Keep call names. You and your ilk have thus far been proven wrong on virtually everything
You are voluntarily throwing away your liberties. Dont force me to do the same particularly on untrue and fake internet posts
Please you and your bully fear bros stop the personal attacks and threats. I have been threatened with everything from legal procedures to fbeing doxed to one of your brethren wishing I get the disease and die.
From a list of so called freepers whose names are known based on their panicking posts.
As I said to one of your brethren yesterday and I mean this will all of my heart
Good luck and Godspeed
And by good luck I mean
F**k off
The author's experiences are as valuable as those that other medics are experiencing.
And, another covidiot moron chines in.
What an inspirational read!
Cannot understand all the medspeak, but I understand enough to know I don’t want it.
Sure thing, doc.
It’s just a hoax.
Your right its not apples to apples and this ends the comparison
I’ve read that hydroxychloroquine administered EARLY is effective. After cytokine storm not so.
In the link’s comments there are interesting comments, especially about the source doctor and https://noqreport.com/2020/03/26/covid-act-now-bad-data-and-a-lot-of-lost-jobs/
My sister had a bad case of pneumonia and was vented for a couple of weeks. She barely made it. She was in an induced coma for a bit. I watched the doctors and therapists and what they did with the vent settings. It seemed a mix of science and art. Lost of blood work and adjusting. O2 settings and pressure and pace. Amazing machine and people that run them. Saved my sister.
Lots of blood work...
Re: 47 - Thank you for posting this.
Except the author offers points that show him not to be a physician. Except this exact same bullshit post has been circulating for coming up on a week
Except there is no evidence from the ER this is true.
We still call things that are not true out. Remember as is evident with this whole fiasco....
Rumor and innuendo are halfway around the world before truth laces up its running shoes
An example of an exponential function is the growth of bacteria.
Some bacteria double every hour. If you start with 1 bacterium and it doubles every hour, you will have 2x bacteria after x hours.
Not projections, models, or forecasts. Just data.
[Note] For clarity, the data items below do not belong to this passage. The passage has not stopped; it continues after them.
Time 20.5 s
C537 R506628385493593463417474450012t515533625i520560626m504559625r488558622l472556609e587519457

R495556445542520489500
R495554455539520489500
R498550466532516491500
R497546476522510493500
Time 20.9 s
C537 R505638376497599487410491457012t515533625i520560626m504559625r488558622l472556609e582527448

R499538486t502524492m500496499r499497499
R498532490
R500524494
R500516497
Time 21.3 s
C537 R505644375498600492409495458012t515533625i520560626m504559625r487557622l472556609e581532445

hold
Naturally, nobody believes the numbers from China or Iran, but the statistician is only recording the numbers, readers can decide what to make of them.
Oh BS - you’re personally attacking everyone on this post who doesn’t agree with you.
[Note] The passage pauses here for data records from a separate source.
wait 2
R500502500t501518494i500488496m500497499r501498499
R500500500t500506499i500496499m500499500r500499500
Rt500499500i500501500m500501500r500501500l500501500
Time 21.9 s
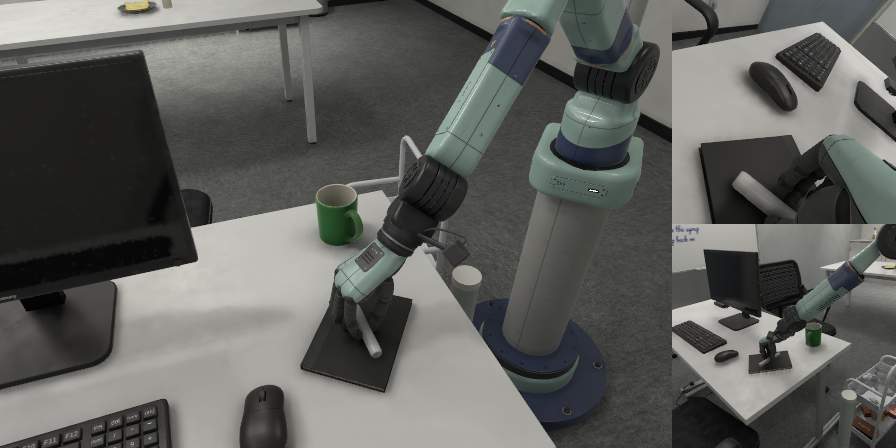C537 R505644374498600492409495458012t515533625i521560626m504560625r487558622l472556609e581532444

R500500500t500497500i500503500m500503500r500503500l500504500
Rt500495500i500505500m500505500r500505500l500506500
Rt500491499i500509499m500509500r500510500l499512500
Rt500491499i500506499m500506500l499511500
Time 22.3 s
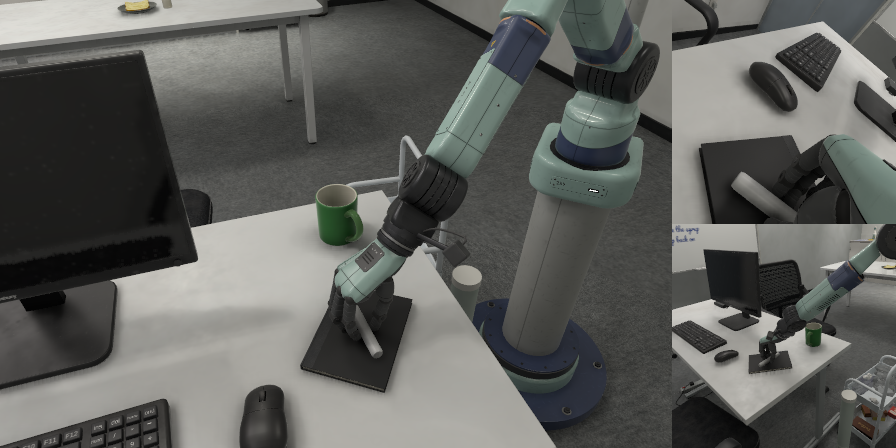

Your numbers on your posts are utter falsehoods - you still haven’t responded as to why one scary chart shows 1800 deaths in the US as of yesterday but another scary chart shows 1250 deaths as of yesterday.
But you’re just spewing numbers bro?
You’re not a doctor. It’s obvious you don’t understand statistics or even simple math but please, post another meme to show us all how clever you are because you can squawk the Democrat line like a good parrot.
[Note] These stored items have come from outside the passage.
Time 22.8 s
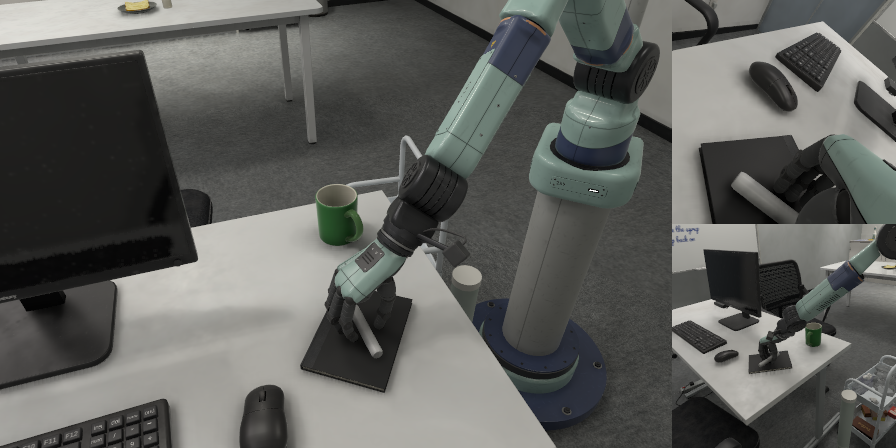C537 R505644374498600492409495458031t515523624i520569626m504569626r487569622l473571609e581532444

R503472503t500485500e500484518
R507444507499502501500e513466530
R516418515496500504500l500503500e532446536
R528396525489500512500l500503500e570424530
You are an unbearable narcissist and liar. When have I said its a hoax. You are putting words in everyones mouth and calling it the truth and do not respond to a single clinical fact I presented. And one other thing you braying jackass. If ONE emergency room had this CNN and MSNBC would have Wolf and Rachel larked outside in a radiation suit broadcasting this for the world to see so desperate are they for this wet dream scenario of the bed wetting communists. You would probably be holding their cue cards to read
If you can read, the 1250 was from March 27.
Huh... more socialist charts - if only we lived in a socialist dictatorship with universal health care bro...
Oh, I see. Numbers you don’t like mean they are “socialist charts.”
He has pretty charts. Someone else forecasted of the fear bros. Over 1000 deaths yesterday. 10000 a day by the end of this week. Looks like a swing and a miss
Good point ...but "rumor and innuendo" may not apply to all virus narratives.
Even if only one grain of truth emerges from this narrative, that takes us one step head of the virus.